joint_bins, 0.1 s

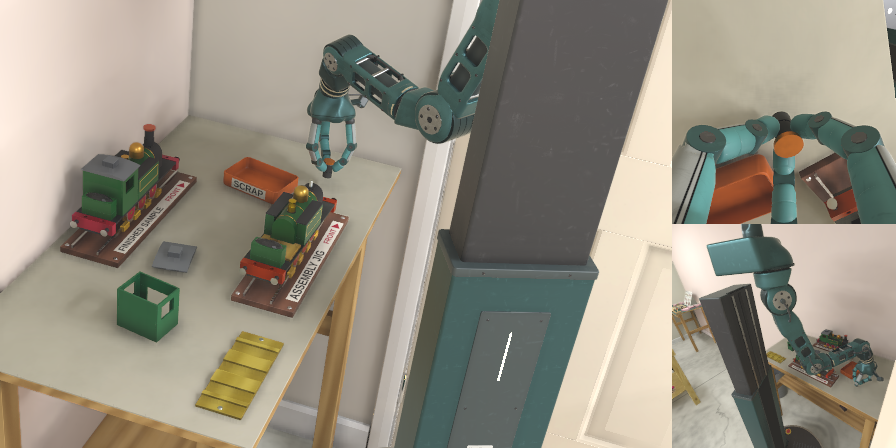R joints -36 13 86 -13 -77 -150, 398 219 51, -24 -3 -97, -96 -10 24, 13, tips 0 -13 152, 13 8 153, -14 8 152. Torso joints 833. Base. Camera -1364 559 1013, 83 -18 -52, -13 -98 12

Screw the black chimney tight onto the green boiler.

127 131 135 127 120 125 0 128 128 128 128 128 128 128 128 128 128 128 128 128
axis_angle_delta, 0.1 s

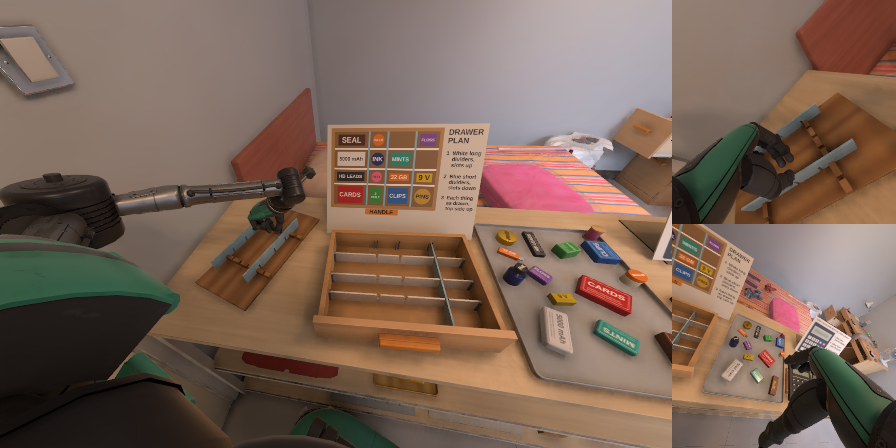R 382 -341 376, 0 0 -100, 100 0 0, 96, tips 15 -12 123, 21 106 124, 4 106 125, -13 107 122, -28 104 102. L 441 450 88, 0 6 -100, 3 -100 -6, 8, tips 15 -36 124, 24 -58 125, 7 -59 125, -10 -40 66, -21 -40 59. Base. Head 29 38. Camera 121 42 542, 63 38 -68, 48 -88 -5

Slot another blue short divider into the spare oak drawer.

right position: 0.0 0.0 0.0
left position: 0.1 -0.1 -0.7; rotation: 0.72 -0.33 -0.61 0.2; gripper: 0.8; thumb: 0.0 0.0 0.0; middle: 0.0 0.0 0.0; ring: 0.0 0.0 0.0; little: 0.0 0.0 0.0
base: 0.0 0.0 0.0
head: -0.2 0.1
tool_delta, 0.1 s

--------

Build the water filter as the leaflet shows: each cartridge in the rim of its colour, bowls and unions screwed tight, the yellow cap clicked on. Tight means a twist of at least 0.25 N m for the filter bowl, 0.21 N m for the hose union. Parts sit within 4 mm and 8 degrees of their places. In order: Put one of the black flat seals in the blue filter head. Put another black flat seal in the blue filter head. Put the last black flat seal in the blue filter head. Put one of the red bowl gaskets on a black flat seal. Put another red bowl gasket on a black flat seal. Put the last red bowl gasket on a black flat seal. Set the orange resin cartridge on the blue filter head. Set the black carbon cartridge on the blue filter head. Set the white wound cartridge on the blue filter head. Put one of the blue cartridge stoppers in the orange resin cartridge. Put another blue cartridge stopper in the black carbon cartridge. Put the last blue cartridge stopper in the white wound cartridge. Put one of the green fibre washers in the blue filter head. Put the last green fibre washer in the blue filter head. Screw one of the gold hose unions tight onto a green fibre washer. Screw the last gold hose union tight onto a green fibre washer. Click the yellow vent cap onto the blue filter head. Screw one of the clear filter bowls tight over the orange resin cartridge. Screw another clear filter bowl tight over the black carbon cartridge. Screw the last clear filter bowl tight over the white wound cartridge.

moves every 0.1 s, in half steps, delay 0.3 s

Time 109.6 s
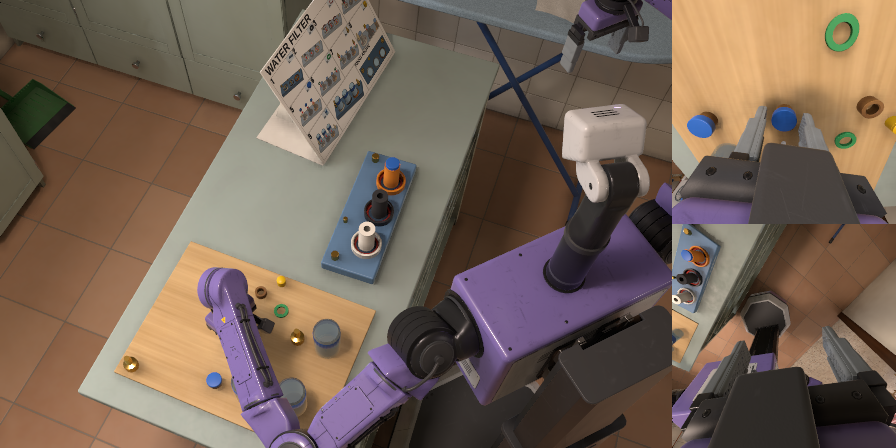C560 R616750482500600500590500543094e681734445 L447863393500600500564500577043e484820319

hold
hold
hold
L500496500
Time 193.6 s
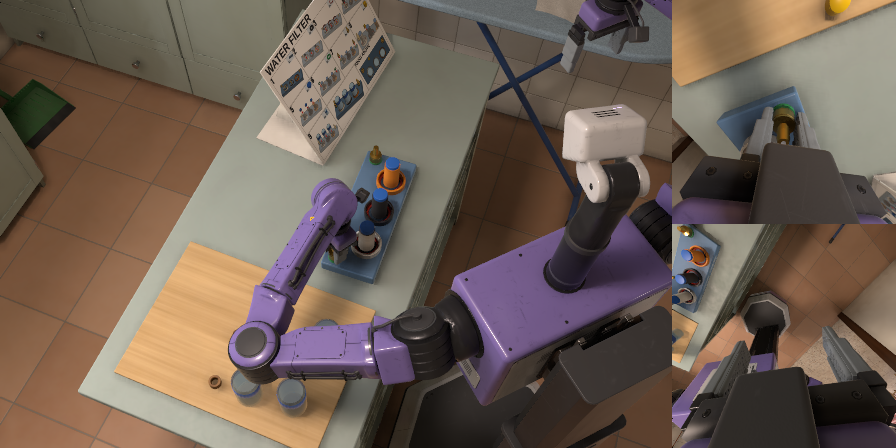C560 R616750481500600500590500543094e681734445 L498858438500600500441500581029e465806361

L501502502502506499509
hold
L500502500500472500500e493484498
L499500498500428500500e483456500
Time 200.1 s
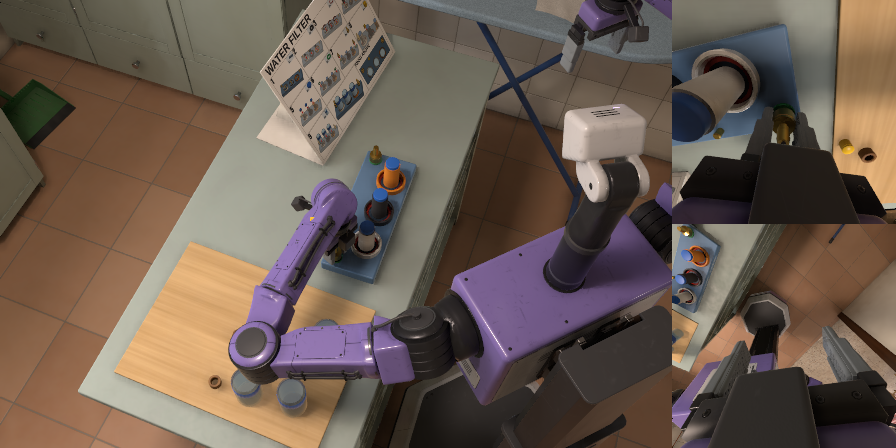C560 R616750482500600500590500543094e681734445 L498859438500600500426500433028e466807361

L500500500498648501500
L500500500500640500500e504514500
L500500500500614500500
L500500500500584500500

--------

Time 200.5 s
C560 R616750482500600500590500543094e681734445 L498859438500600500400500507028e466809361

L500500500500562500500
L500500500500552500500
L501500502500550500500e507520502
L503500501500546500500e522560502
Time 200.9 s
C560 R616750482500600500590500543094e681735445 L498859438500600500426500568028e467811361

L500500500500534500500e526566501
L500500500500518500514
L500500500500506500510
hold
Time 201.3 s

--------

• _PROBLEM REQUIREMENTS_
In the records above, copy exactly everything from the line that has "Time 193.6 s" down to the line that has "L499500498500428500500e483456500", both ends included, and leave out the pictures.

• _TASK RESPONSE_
Time 193.6 s
C560 R616750481500600500590500543094e681734445 L498858438500600500441500581029e465806361

L501502502502506499509
hold
L500502500500472500500e493484498
L499500498500428500500e483456500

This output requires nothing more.